Operations at Hadera Paper’s central facility have been halted since Friday due to an open-ended strike by 370 unionized workers.
The workers are represented by the Histadrut labor federation and employed through a collective wage agreement.
Although this group of employees constitutes just a small portion of the company’s 3,000-strong workforce, the stoppage has inflicted damage on the company because of the key positions that the striking workers hold.
As a result of the strike action, the plant has stopped producing both white paper and recycled paper.
The strike was launched over the unionized workers’ demand for continued payment of a 4.5% bonus that has been paid annually.
The workers oppose having the bonus tied to the company’s financial results, while management has been insisting on such a change.

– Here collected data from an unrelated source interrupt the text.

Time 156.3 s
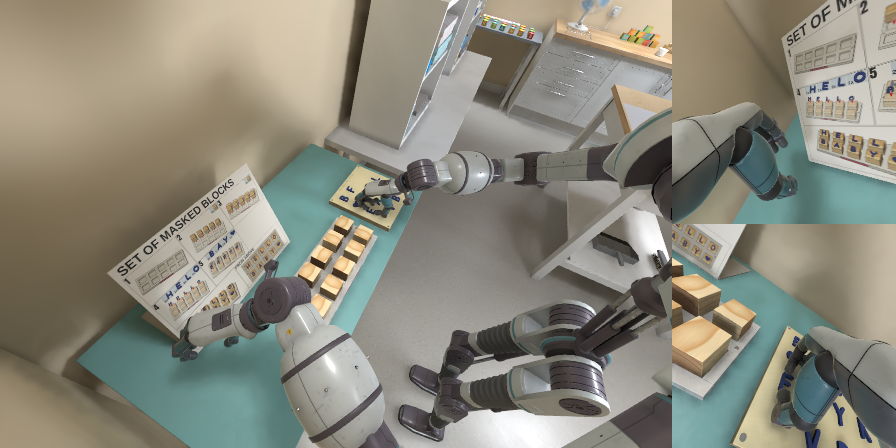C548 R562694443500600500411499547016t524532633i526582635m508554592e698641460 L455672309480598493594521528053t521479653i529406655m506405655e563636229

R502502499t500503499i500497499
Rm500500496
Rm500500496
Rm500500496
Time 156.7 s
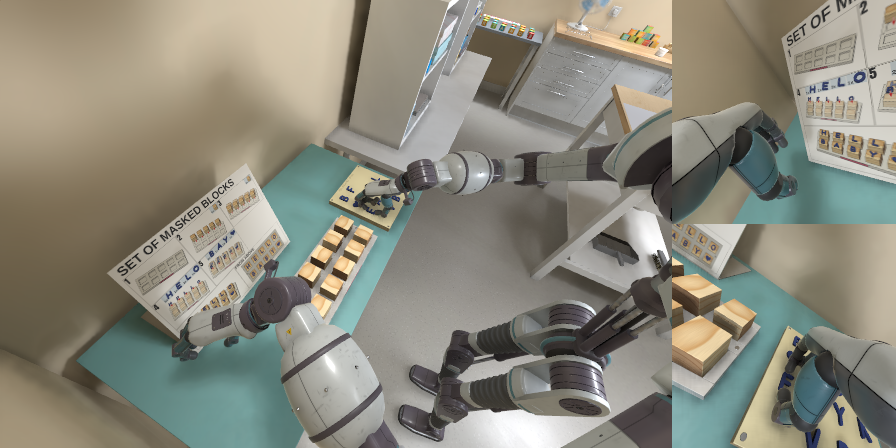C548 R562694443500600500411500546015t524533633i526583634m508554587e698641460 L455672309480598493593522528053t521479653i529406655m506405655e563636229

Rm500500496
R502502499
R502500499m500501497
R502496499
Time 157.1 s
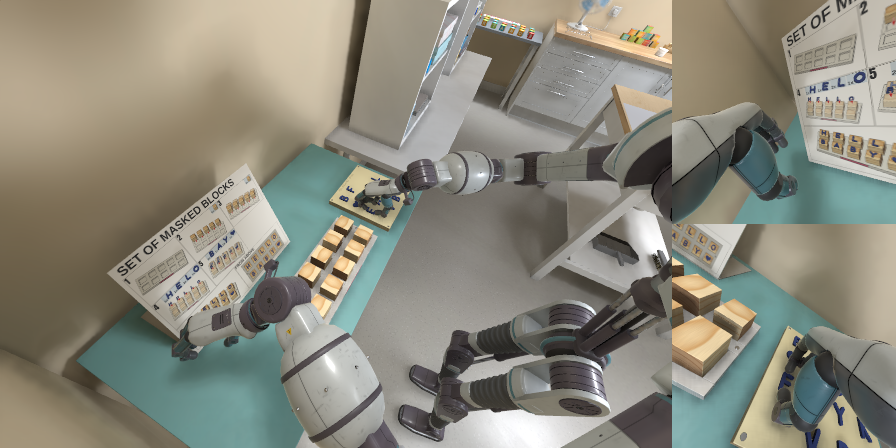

“This is an unethical and irrational strike that endangers the source of the livelihood of thousands of workers of the Hadera Paper group,” the company’s VP for human resources, Zvi Abramovich, said over the weekend.
The workers initiated less drastic labor sanctions last Tuesday after the expiration the previous day before of a 14-day cooling-off period (the waiting period before which action can be taken following the declaration by the Histadrut of a labor dispute).
After disagreements remained unresolved between management and the unionized workers during the week, the full strike was launched on an open-ended basis.
The publicly traded company, which is controlled in turn by Clal Industries, reported a third-quarter loss of NIS 61.2 million, following two previous profitable quarters.
Management sources at Hadera Paper said the average salary of the striking employees is NIS 25,000 per month, adding that these wage costs must be reduced under current circumstances.